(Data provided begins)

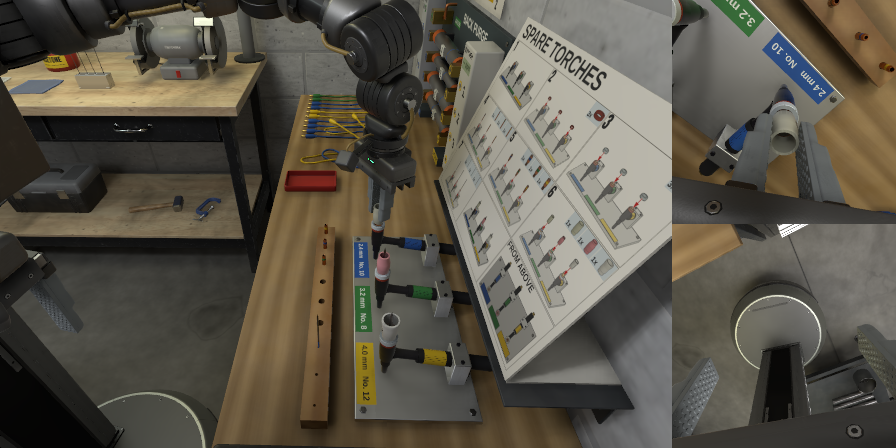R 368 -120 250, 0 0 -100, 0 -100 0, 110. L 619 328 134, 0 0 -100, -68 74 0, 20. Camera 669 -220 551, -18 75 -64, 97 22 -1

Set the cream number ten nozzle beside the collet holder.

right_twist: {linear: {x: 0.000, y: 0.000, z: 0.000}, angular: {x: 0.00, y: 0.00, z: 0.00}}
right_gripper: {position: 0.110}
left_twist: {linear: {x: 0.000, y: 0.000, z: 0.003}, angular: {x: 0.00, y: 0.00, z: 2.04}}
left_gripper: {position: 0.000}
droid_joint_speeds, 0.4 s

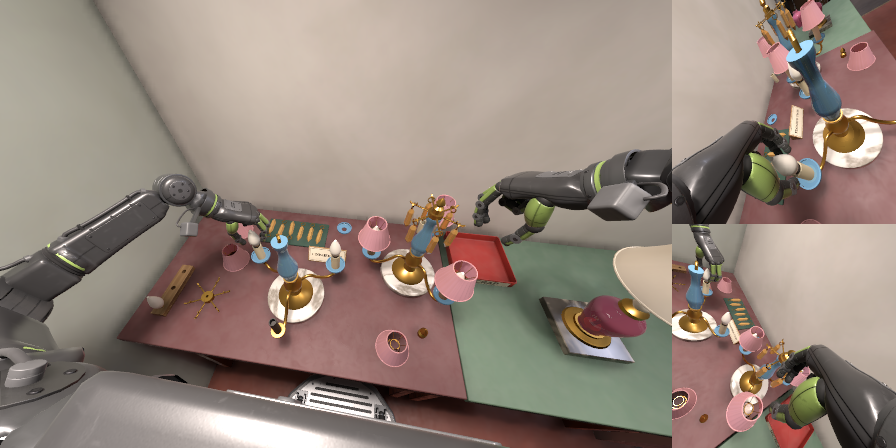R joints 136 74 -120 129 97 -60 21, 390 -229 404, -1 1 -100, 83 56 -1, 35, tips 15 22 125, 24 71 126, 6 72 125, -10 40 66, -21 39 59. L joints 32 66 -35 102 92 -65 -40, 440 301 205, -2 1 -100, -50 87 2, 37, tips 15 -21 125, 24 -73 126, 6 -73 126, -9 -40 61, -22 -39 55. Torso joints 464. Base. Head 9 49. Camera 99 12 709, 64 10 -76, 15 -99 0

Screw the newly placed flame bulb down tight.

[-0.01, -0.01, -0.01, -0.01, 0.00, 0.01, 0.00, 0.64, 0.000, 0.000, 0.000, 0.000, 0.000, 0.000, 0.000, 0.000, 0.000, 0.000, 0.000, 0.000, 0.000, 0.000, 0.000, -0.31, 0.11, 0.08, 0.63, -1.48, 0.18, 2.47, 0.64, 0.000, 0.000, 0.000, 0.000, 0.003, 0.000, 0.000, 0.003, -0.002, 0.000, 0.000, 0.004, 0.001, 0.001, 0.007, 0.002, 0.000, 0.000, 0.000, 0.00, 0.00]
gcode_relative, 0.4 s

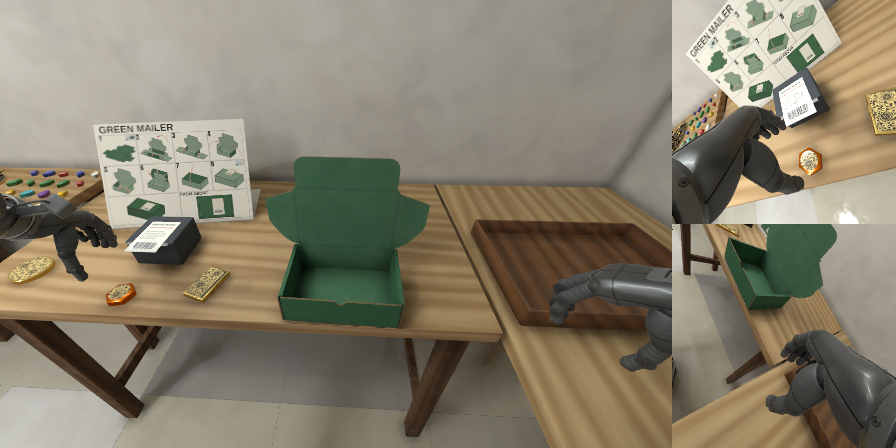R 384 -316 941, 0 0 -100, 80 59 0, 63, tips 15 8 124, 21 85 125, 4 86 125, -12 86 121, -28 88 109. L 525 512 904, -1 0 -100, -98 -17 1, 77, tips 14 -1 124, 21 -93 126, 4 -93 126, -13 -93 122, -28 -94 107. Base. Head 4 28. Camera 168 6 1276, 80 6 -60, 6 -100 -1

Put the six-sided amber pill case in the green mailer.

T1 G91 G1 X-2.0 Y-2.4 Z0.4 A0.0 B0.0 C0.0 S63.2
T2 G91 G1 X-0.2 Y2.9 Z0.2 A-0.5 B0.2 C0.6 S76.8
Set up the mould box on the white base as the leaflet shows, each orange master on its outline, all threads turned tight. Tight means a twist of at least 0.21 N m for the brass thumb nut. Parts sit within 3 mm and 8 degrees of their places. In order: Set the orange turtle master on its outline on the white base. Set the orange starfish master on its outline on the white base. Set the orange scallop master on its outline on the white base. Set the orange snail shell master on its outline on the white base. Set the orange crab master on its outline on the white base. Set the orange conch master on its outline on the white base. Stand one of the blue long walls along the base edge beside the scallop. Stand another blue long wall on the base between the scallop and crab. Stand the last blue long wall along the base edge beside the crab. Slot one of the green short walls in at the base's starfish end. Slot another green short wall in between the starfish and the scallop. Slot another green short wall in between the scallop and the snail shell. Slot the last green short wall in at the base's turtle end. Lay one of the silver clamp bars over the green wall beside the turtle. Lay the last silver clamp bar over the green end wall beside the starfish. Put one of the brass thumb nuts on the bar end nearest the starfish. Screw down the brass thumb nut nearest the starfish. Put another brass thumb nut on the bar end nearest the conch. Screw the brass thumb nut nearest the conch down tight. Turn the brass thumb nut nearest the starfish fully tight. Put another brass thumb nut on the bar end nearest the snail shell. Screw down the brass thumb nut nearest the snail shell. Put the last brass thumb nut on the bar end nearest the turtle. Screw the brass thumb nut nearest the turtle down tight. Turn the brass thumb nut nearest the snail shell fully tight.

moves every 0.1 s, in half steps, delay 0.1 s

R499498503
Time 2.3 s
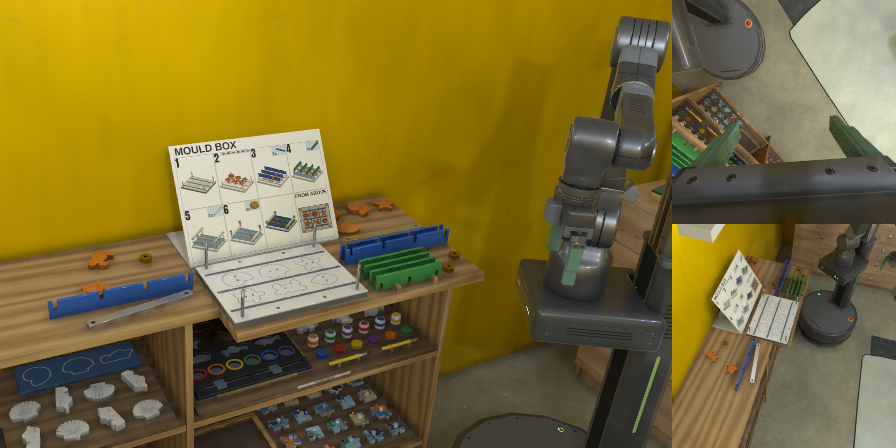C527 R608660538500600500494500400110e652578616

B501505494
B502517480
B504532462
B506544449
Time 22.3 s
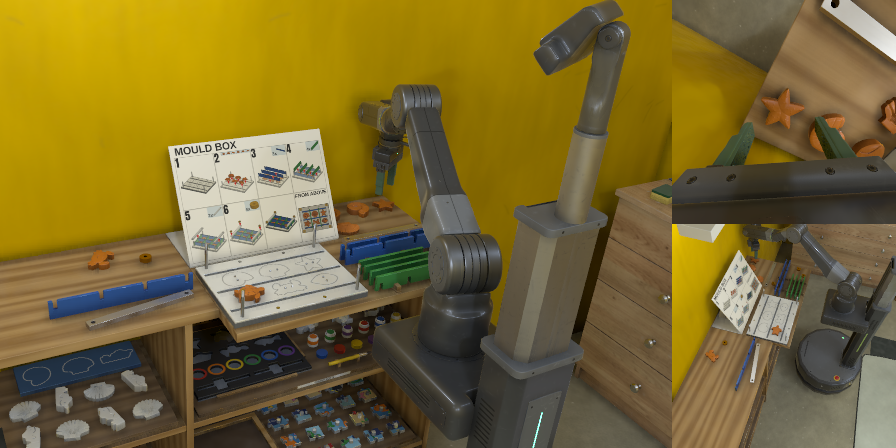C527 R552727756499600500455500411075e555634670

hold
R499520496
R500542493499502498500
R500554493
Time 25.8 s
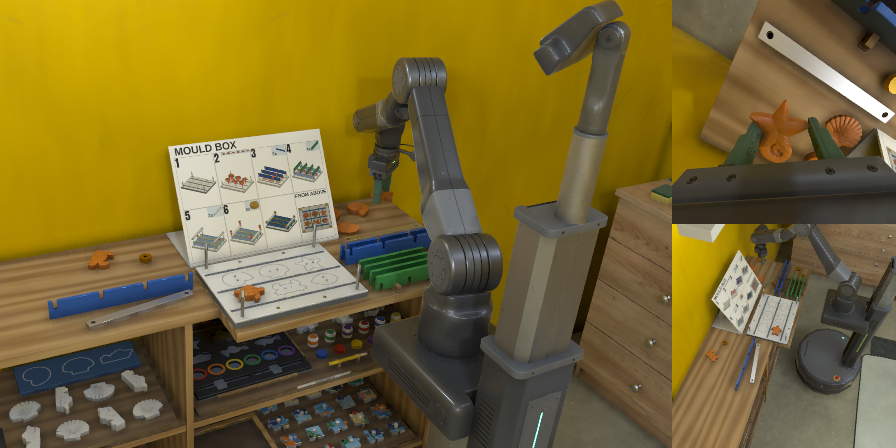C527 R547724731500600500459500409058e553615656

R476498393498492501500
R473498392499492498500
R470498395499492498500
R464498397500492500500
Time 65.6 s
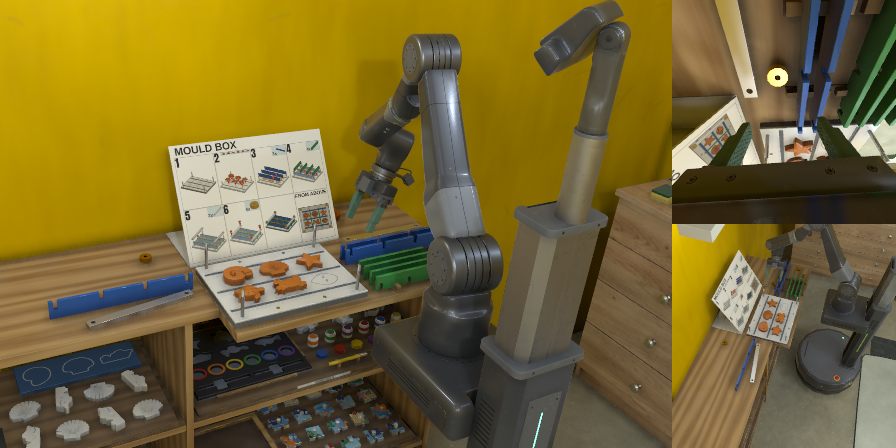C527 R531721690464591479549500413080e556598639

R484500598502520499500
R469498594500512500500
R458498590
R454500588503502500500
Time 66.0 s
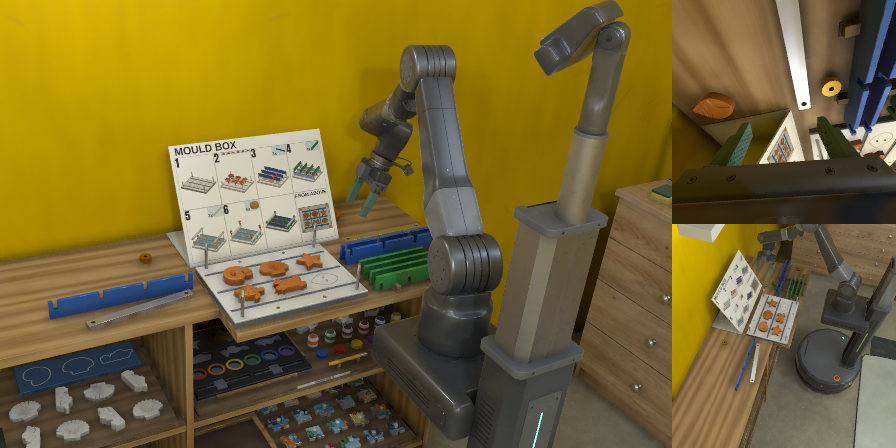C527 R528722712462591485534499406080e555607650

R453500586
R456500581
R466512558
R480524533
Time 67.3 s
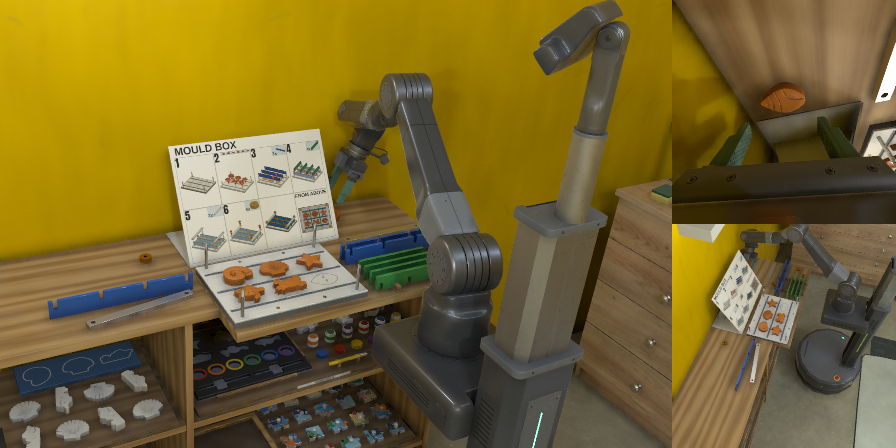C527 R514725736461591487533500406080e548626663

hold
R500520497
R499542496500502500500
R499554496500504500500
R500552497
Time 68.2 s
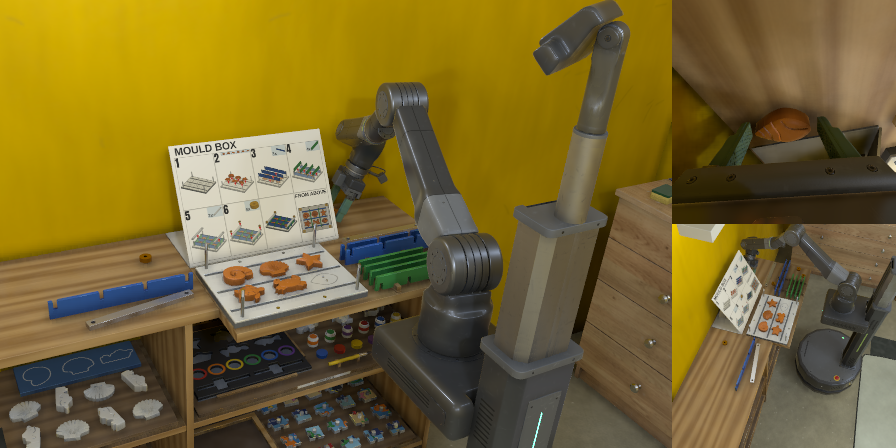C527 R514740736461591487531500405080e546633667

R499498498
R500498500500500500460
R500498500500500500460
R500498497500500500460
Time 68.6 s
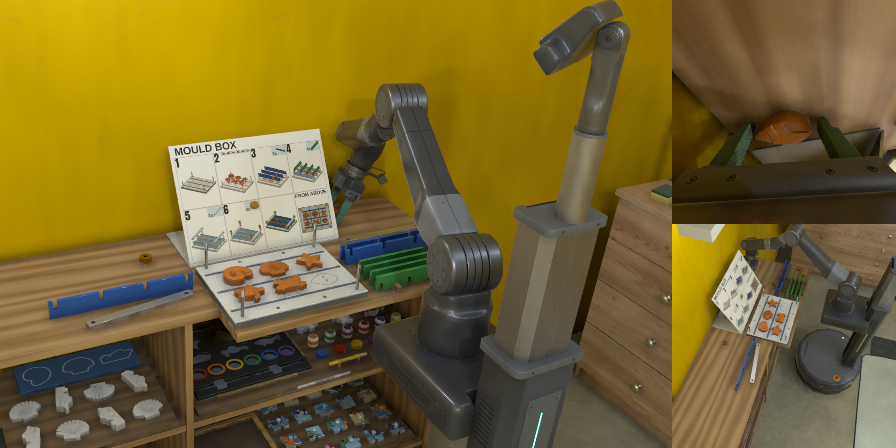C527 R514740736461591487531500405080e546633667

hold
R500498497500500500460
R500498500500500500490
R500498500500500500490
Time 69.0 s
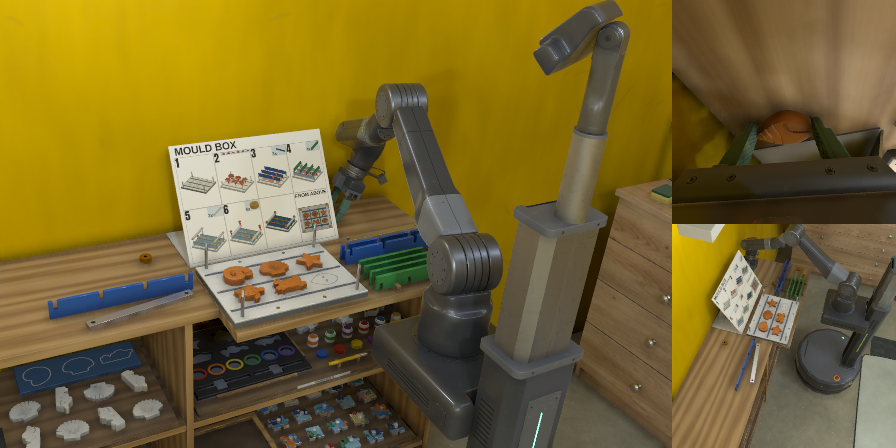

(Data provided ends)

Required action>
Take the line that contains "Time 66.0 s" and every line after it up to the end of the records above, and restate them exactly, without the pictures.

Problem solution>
Time 66.0 s
C527 R528722712462591485534499406080e555607650

R453500586
R456500581
R466512558
R480524533
Time 67.3 s
C527 R514725736461591487533500406080e548626663

hold
R500520497
R499542496500502500500
R499554496500504500500
R500552497
Time 68.2 s
C527 R514740736461591487531500405080e546633667

R499498498
R500498500500500500460
R500498500500500500460
R500498497500500500460
Time 68.6 s
C527 R514740736461591487531500405080e546633667

hold
R500498497500500500460
R500498500500500500490
R500498500500500500490
Time 69.0 s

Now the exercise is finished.